If we look beyond the influence of our accepted musical canon, we can see connections between Chopin’s Ballade No. 2 in F Major, Op. 35, and the literary, cultural, and musical contexts of Poland. It has long been speculated that Chopin’s ballades had some poetic connection, ever since Schumann remarked that “certain poems of Mickiewicz,” a Polish romantic poet, inspired the first two ballades. The second ballade’s seemingly problematic double key center of F major and A minor is a result of the story it tells.

Although we typically focus on the German and French precursors and contemporaries to Chopin when looking for musical influence, growing up in Poland he was familiar with the musical culture there, particularly the amateur program music that evoked Polish national topics and sentiments through musical topics and allusions to patriotic tunes and other songs. It is these pieces that provided the model for Chopin’s ballade structures.

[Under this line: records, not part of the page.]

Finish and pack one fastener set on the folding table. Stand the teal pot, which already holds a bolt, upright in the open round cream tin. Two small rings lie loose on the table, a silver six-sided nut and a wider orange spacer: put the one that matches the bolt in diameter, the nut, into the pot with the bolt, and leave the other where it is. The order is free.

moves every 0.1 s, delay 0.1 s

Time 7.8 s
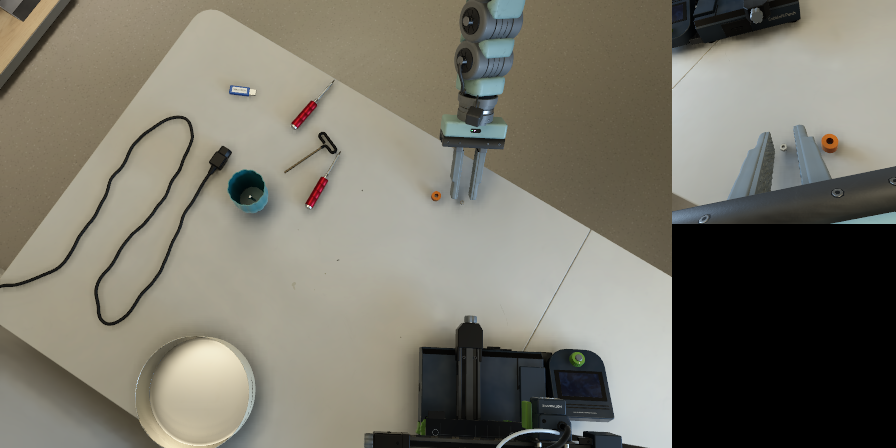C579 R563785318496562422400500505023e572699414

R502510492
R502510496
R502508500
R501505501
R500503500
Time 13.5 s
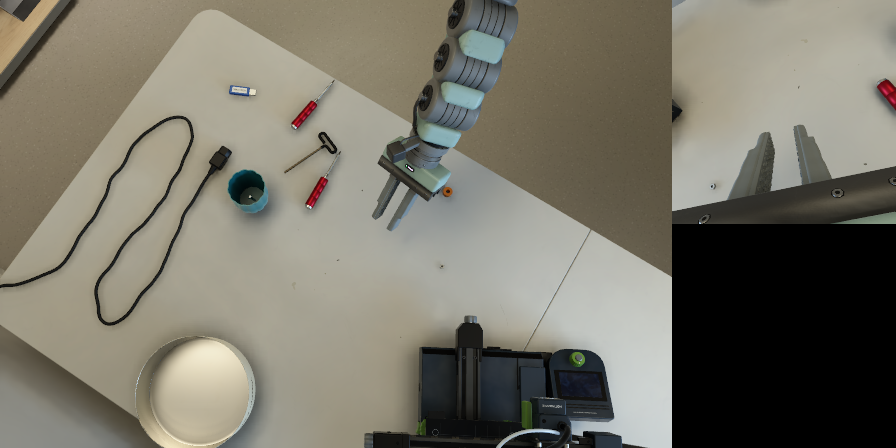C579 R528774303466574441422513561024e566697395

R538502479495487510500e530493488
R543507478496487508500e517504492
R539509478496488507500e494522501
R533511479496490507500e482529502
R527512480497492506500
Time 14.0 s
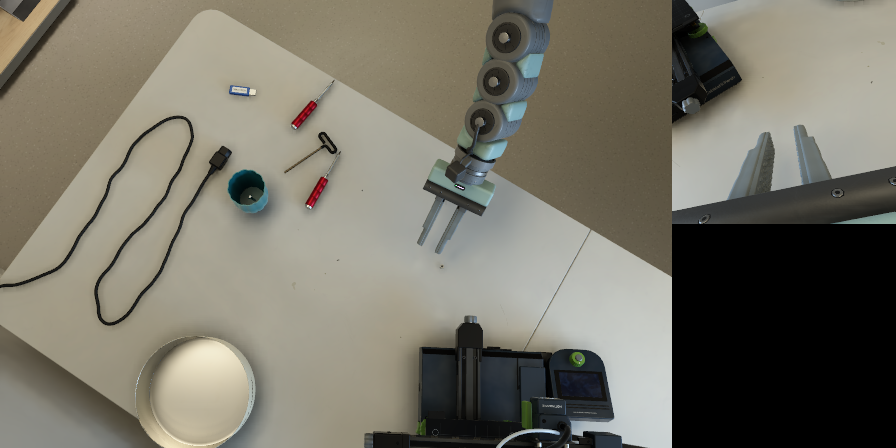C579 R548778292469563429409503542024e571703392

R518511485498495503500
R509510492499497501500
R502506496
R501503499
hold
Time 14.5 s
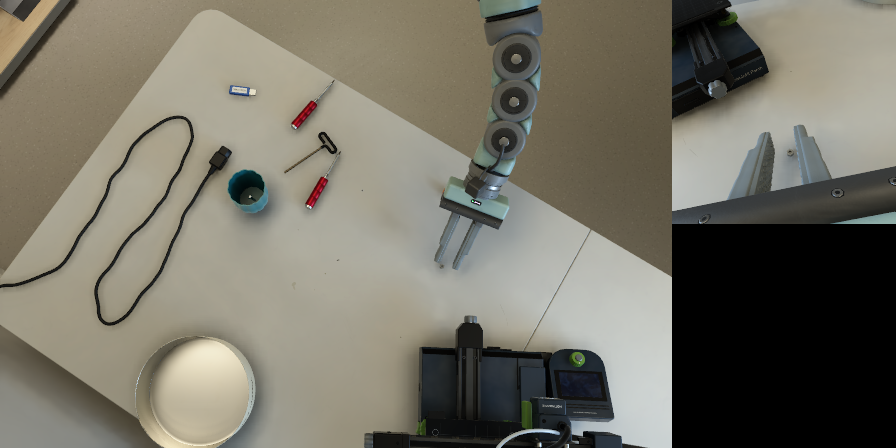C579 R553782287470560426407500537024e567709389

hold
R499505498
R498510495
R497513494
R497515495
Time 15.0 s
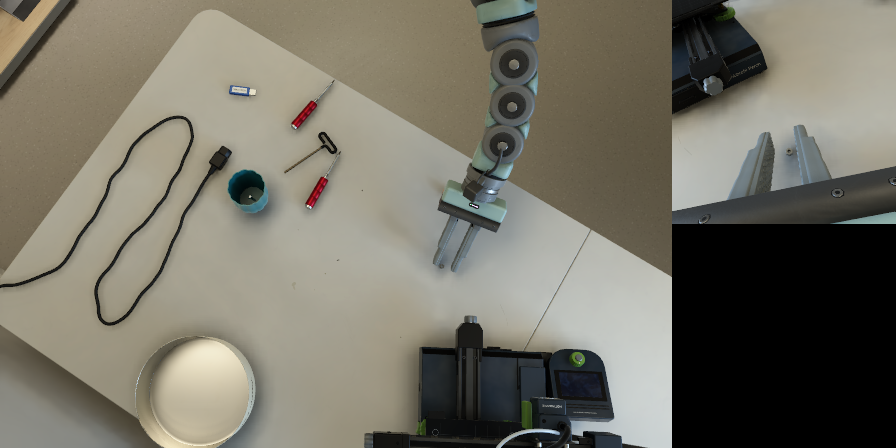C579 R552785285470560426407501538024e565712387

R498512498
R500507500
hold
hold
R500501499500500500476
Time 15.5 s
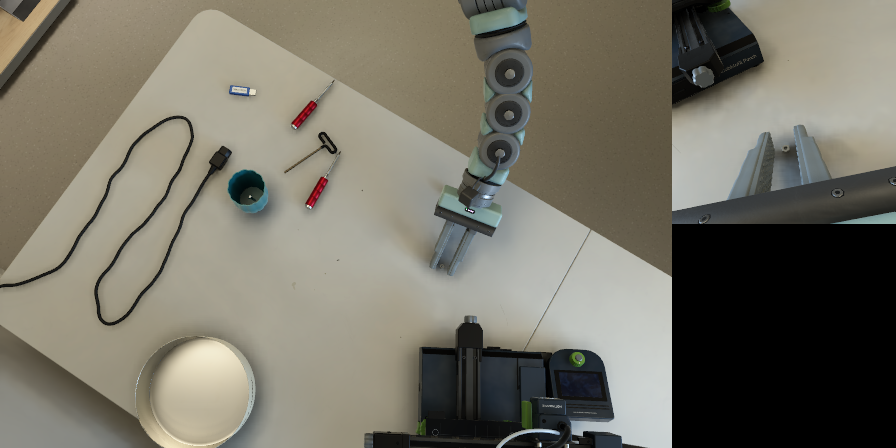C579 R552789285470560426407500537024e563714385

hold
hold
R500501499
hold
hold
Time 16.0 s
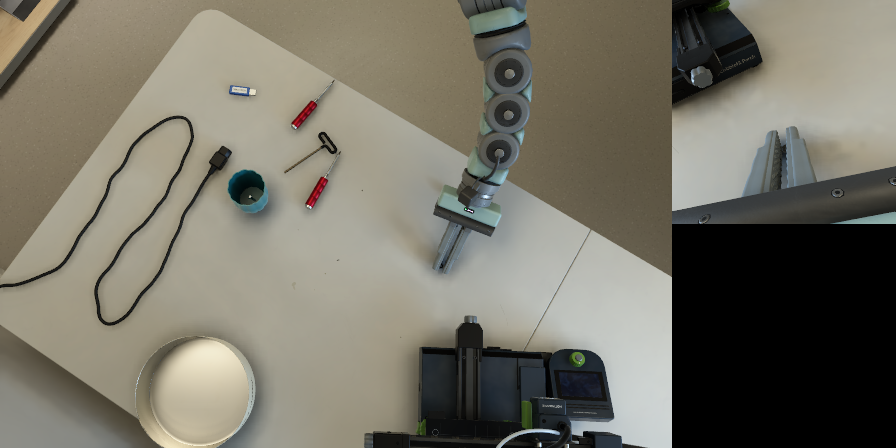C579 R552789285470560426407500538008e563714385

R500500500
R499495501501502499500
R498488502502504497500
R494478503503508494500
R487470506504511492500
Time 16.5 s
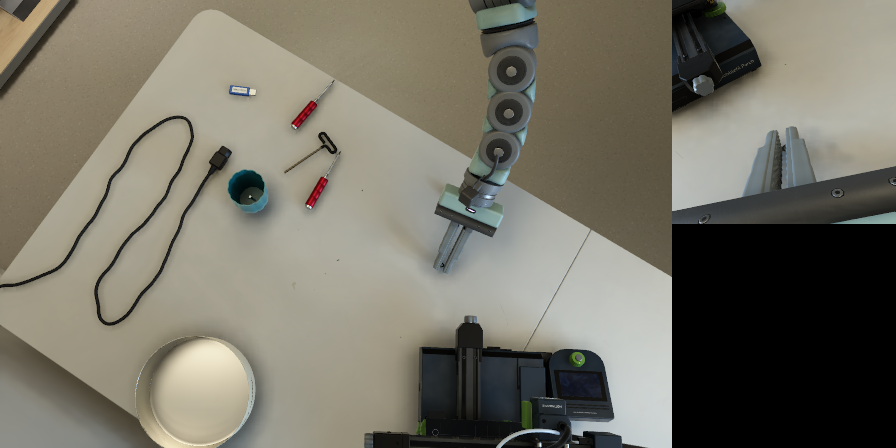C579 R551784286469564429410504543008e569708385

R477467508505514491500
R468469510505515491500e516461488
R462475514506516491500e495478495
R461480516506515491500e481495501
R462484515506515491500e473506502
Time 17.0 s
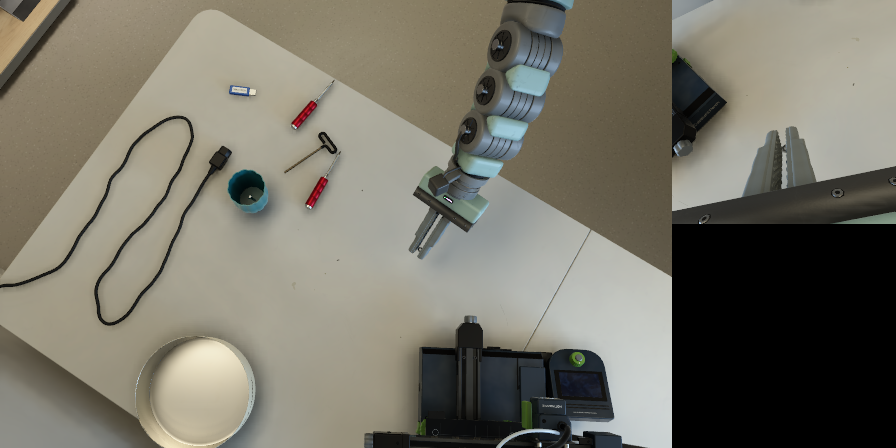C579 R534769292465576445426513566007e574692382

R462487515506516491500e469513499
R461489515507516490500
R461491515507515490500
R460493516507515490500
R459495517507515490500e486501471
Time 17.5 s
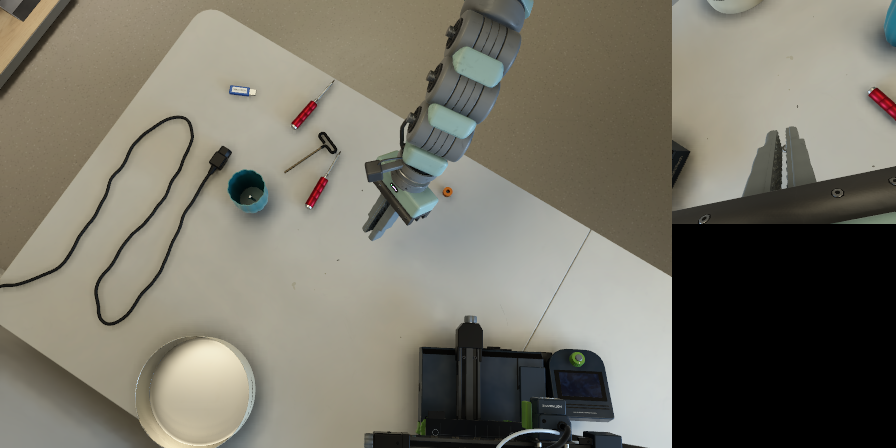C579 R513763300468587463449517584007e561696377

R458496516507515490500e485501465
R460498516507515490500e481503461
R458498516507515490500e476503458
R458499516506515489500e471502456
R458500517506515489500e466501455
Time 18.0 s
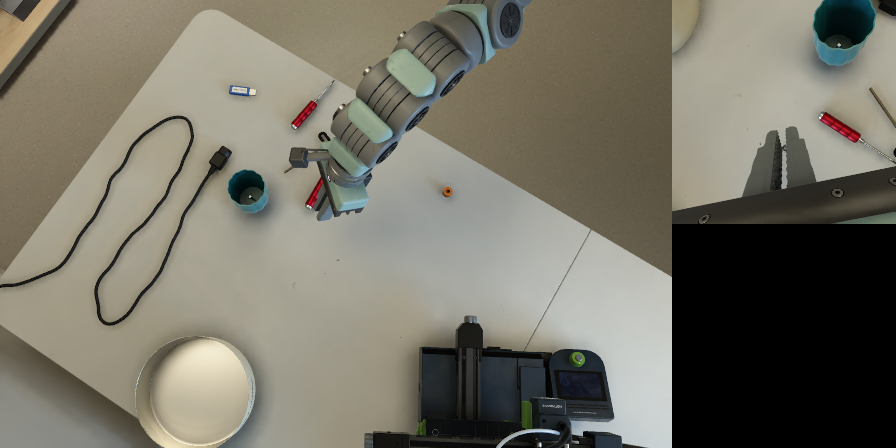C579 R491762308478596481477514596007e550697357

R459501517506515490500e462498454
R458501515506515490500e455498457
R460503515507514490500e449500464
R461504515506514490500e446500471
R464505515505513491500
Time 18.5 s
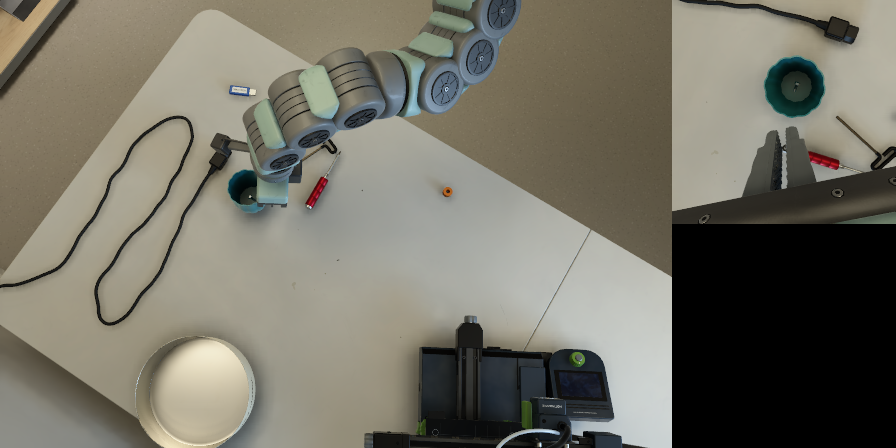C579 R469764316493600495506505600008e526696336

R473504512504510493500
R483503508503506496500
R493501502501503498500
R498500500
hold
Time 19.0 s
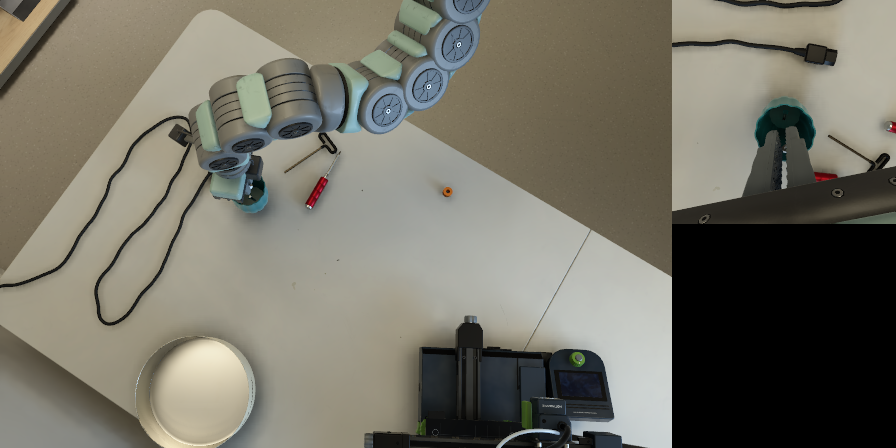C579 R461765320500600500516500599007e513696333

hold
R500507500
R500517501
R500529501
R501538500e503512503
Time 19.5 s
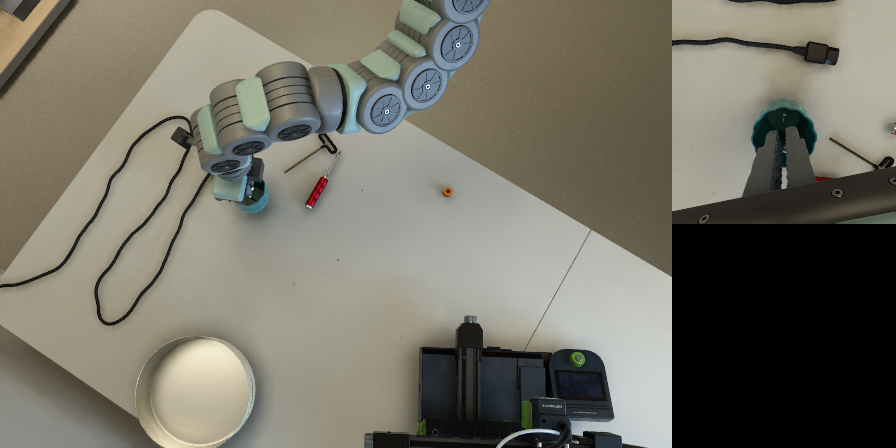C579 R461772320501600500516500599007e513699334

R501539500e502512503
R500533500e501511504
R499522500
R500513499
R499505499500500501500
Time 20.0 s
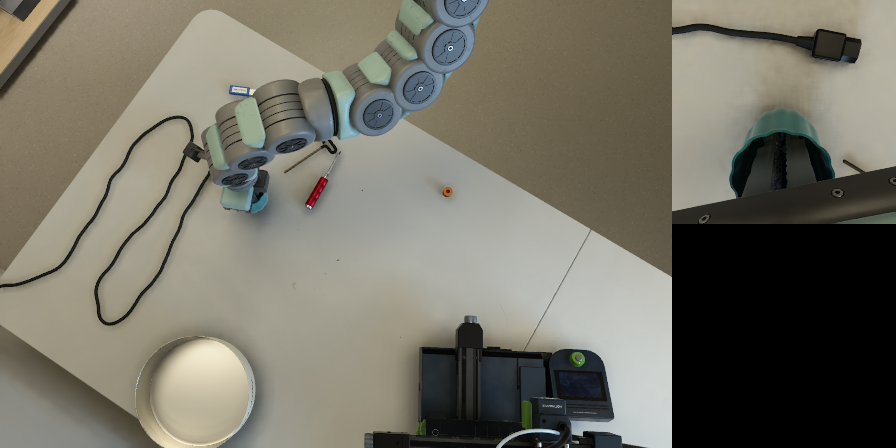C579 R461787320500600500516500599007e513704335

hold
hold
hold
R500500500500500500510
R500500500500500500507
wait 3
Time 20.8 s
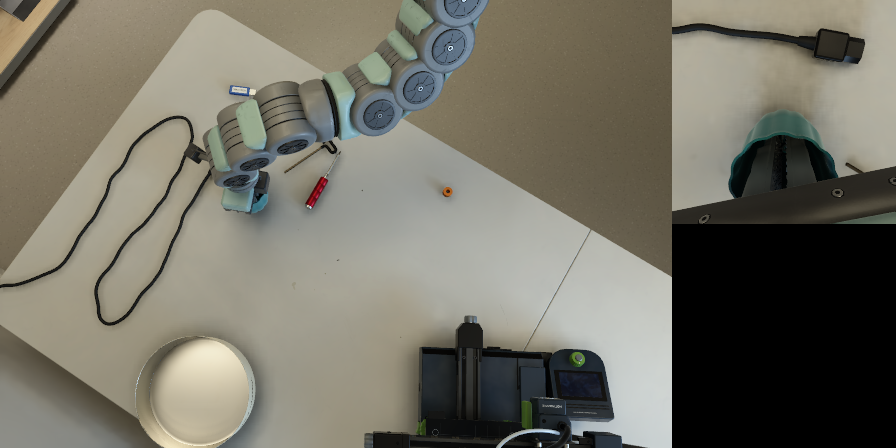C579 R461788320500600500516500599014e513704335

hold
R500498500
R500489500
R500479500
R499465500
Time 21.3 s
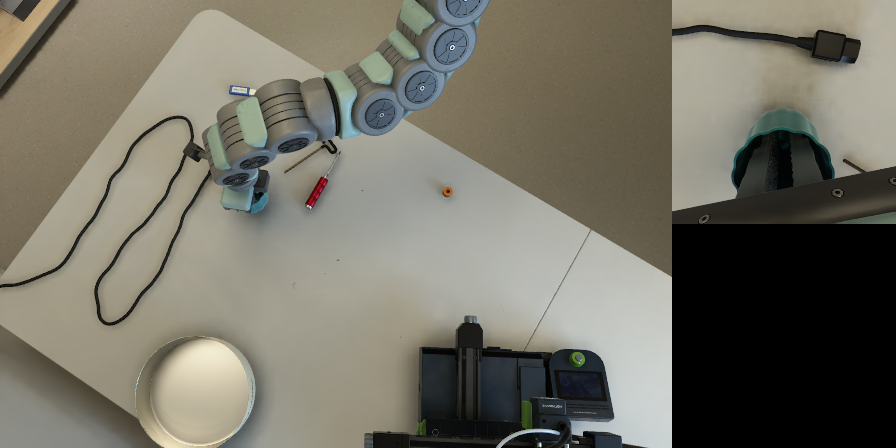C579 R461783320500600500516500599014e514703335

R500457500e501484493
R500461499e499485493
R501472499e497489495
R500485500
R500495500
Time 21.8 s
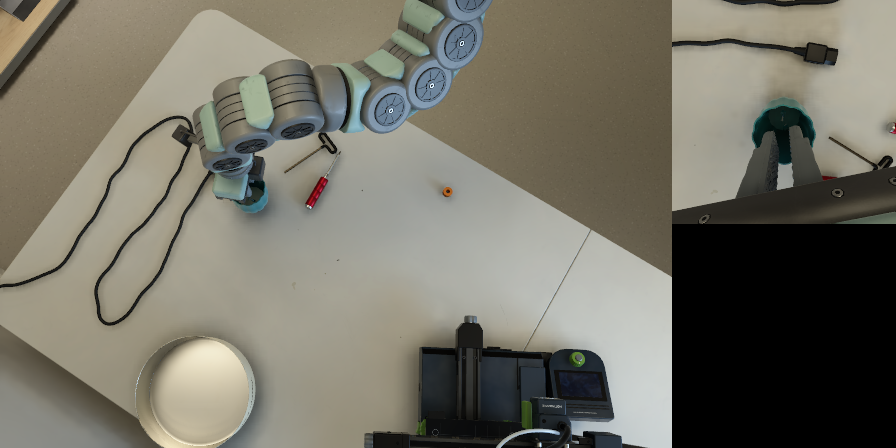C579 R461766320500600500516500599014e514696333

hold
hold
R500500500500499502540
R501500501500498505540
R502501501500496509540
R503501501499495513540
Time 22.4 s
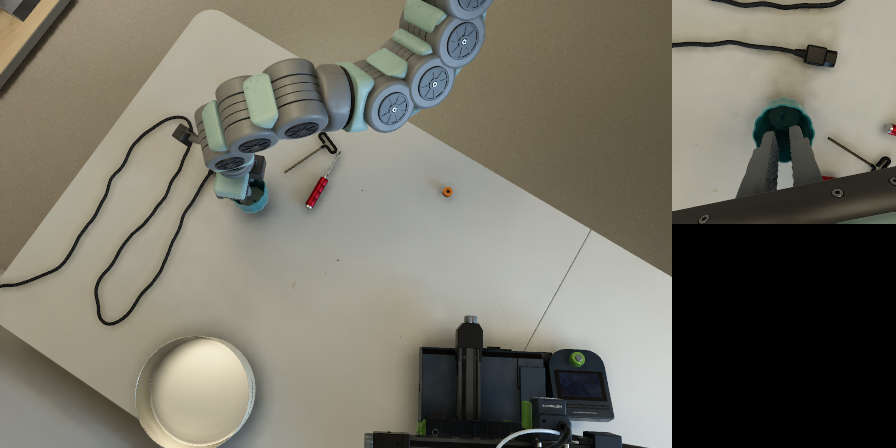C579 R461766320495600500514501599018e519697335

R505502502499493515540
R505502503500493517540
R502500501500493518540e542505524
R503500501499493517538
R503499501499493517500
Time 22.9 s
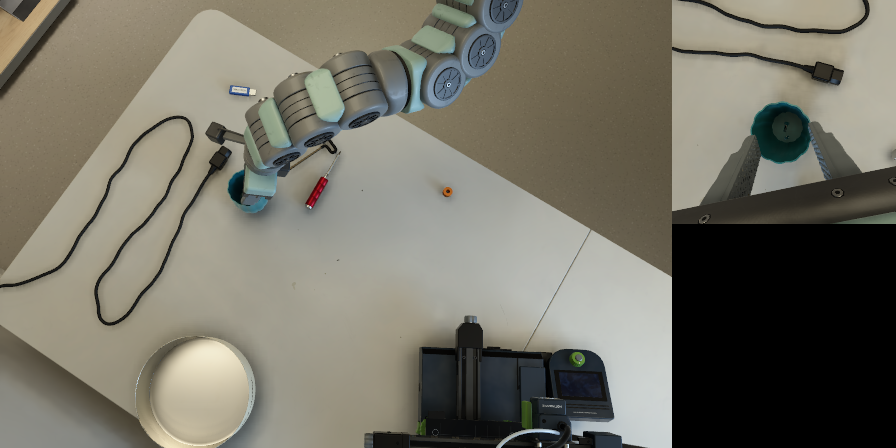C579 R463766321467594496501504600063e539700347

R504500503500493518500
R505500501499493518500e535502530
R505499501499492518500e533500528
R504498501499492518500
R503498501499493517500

Chopin’s Ballade No. 1 in G Minor, Op. 23, is somewhat radical for its time. It did not follow the rational symmetry of sonata form and was much longer than a “Song Without Words,” yet had a singing quality and strong forward momentum. The final, climactic section uses a “krakowiak,” a syncopated dance in duple meter from Poland. These qualities exist because the piece is meant to describe the poem Konrad Wallenrod by Mickiewicz. They both begin with a bardic introduction, with Chopin’s opening based on a song introduction by Bellini. The rest of the piece follows the actions and interactions of the main characters in the poem.

Contemporaneous ballades, such as Clara Weick’s emotionally lyrical Ballade in D Minor, Op. 6, No. 4, and Schumann’s heroically-tinged “Balladenmässig” from the Davidsbündlertänze, Op. 6, began to create an idea of the storytelling genre of the piano ballade. Chopin was also interested in many operas with ballade numbers, especially Meyerbeer’s Robert le Diable, from which he derived some ideas in the second ballade including the major-minor alternations and the siciliano theme at the beginning. Combined with a storm topic derived from Rossini’s Guillaume Tell, Chopin’s ballade depicts the story of national exile and martyrdom.

Works: Chopin: Ballade No. 2 in F Major, Op. 38, Ballade No. 1 in G Minor, Op. 23 (55-85); Giacomo Meyerbeer: “Raimbaut’s ballade” from Robert le Diable (104-10).

Sources: Daniel Steibelt: La journee d’Ulm (43-44); Wilhelm Würfel: Grande fantaisie lugubre au souvenir des trois héros Prince Joseph Poniatowski, Kościuszko, et Dąbrowski, composé et dediée à la nation polonaise (45-48); Bellini: L’Abbandono; Clara Wieck: Ballade in D Minor, Op. 6, No. 4 (94-95); Robert Schumann: “Balladenmässig” from Davidsbündlertänze, Op. 6 (95); François-Adrien Boieldieu: “Ballade of the White Lady” from La Dame Blanche (99-101); Louis Herold: “Camilla’s ballade” from Zampa (101-3); Meyerbeer: “Raimbaut’s ballade” from Robert le Diable (104-10, 147-50); Chopin: Étude in A Minor, Op. 25, No. 11 (152-53); Rossini: Guillaume Tell (154-60).